Aspetti generali

L’India è la democrazia più popolosa al mondo, una repubblica laica e sovrana che si fonda sulla separazione tripartitica dei poteri e un Parlamento con due camere. Si trova in una posizione strategicamente importante del Sud est asiatico, bagnata dall’oceano Indiano a Sud, dal Mar Arabico a ovest e dal golfo del Bengala ad est. Dal punto di vista storico, assume una rilevanza fondamentale in quanto è stata territorio di alcuni dei più grandi imperi della storia, ma anche snodo di un elevato numero di rotte commerciali che hanno portato una grande prosperità economica e politica nella zona.
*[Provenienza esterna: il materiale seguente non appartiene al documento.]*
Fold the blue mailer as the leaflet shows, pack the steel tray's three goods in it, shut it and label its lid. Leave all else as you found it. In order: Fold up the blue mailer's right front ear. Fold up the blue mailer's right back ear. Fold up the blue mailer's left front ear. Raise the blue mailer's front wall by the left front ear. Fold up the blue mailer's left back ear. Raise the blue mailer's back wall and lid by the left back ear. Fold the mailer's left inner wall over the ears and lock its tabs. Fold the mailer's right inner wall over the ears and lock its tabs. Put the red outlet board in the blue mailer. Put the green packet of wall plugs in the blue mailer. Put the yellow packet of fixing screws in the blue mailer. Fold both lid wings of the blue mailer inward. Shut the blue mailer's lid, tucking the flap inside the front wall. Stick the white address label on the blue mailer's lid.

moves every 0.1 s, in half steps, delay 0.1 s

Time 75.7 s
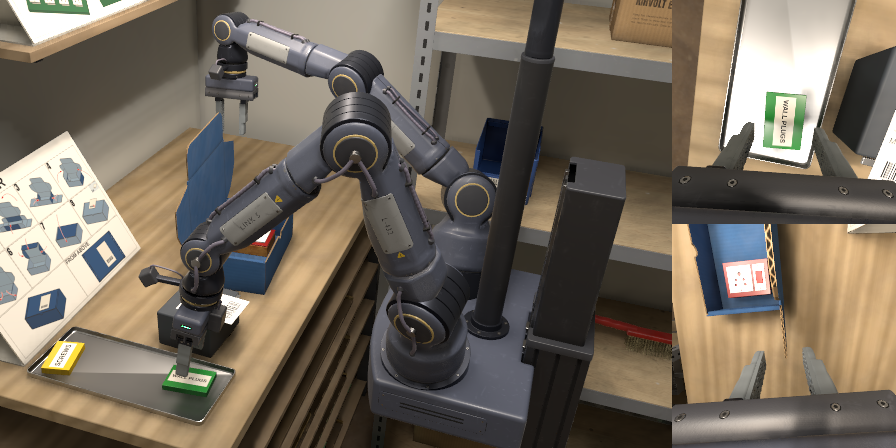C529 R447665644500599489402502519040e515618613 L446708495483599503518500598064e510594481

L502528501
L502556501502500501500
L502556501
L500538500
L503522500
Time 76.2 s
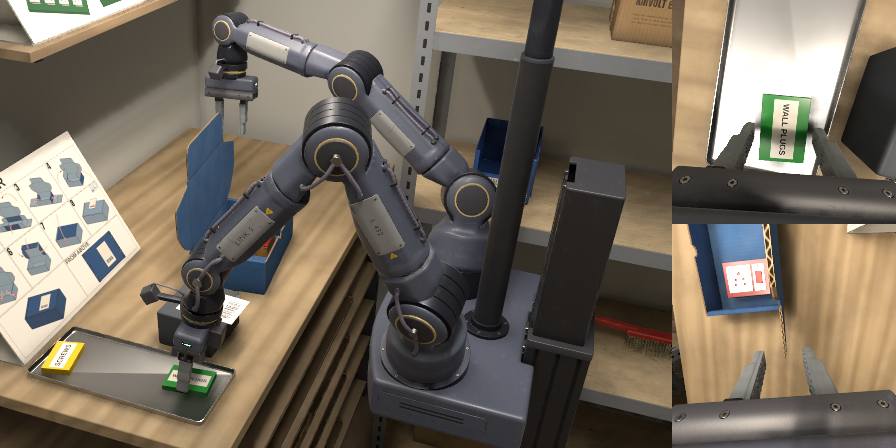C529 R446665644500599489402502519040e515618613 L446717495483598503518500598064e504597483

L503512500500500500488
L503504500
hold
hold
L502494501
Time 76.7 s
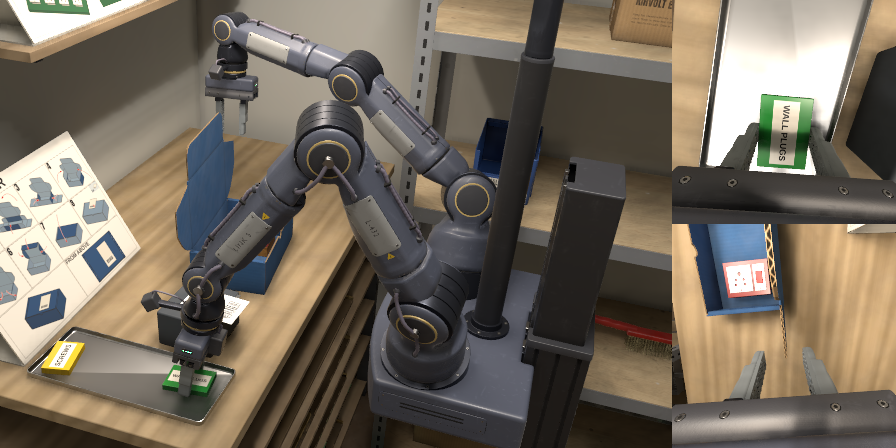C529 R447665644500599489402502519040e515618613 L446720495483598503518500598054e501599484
Quattro delle maggiori religioni del mondo (buddismo, induismo, sikhismo e giainismo) sono nate nel subcontinente indiano e si sono successivamente diffuse da qui a livello globale. L’India è stata gradualmente annessa dagli inglesi prima alla Compagnia delle Indie orientali e successivamente al Regno Unito, finché, nel 1947, ha ottenuto l’indipendenza grazie agli sforzi della storica figura storica del Mahatma Gandhi.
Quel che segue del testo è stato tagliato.